NINSなど、系外惑星における生命探査の指標となる光波長の検討結果を発表

NINSなど、系外惑星における生命探査の指標となる光波長の検討結果を発表

画像提供:マイナビニュース

自然科学研究機構アストロバイオロジーセンター、基礎生物学研究所、東京大学などで構成される共同研究チームは、近年、地球のように生命を宿すことが可能な惑星(ハビタブル惑星)の探査対象として注目される赤色矮星(M型星)周辺の生命居住可能惑星の光環境を検討した結果、従来の予想とは異なり、地球の植生と同じ位置に陸上の植生が作るレッドエッジ(波長0.7μm)と呼ばれる反射スペクトルが現れる可能性が高いとする結果を発表した。

同成果は、自然科学研究機構アストロバイオロジーセンターの滝澤謙二 特任准教授、日下部展彦 博士、基礎生物学研究所の皆川純 教授、東京大学の成田憲保 助教、田村元秀 教授らで構成される共同研究チームによるもの。詳細は、8月8日付け(英国時間)で英国オンライン科学雑誌「Scientific Reports」に掲載された。

太陽系外惑星の観測により惑星大気に酸素の存在が確認できれば、生命が存在する兆候(バイオマーカー)と言えるが、非生物的な酸素発生の可能性も考えられるため、それだけでは決定的な証拠とならない。地球上の植物は光合成に利用する青色から赤色までの可視光を吸収し、利用しない近赤外線を反射するため、レッドエッジと呼ばれる特徴的な反射スペクトルを示すが、このレッドエッジが系外惑星でも観測されれば、酸素の存在と合わせて、より確実に生命の存在を裏付けるバイオマーカーとなると期待されている。

しかし、光環境が異なる系外惑星においてレッドエッジの波長が地球と同じとは限らず、中でも今後の重要な観測対象となる赤色矮星は、可視光よりも近赤外線を多く照射するため、光合成の利用波長が可視光から近赤外線に移動し、それによりレッドエッジの位置も長波長側に移動すると考えられてきた。

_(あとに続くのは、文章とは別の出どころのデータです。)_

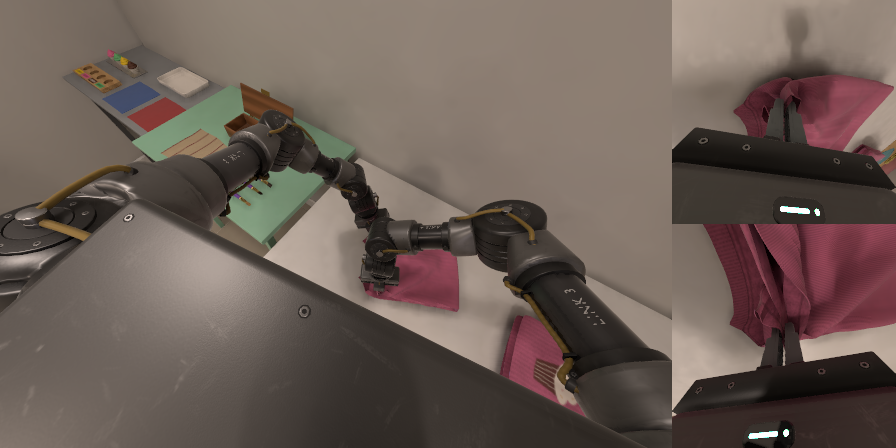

そこで研究グループでは今回、光環境に合わせたレッドエッジの移動が妥当かどうかの検討として、太陽系近傍の赤色矮星しし座AD星の生命居住可能領域に地球型惑星が存在した場合の陸上と水中の光環境を推定し、その環境に最適な光合成利用波長の予測を行った。

この結果、この仮想惑星の陸上では近赤外線が豊富に得られるため光合成の生産性を高めるように適応進化した場合、900nmまたは1100nmまでの光を光合成に利用し、レッドエッジはそれより長波長側に現れるとの予測を得たが、水中では水分子により近赤外線の減衰があるため、赤色矮星まわりであっても地球上と同様に可視光のみに依存する光合成生物の存在が予測されたとする。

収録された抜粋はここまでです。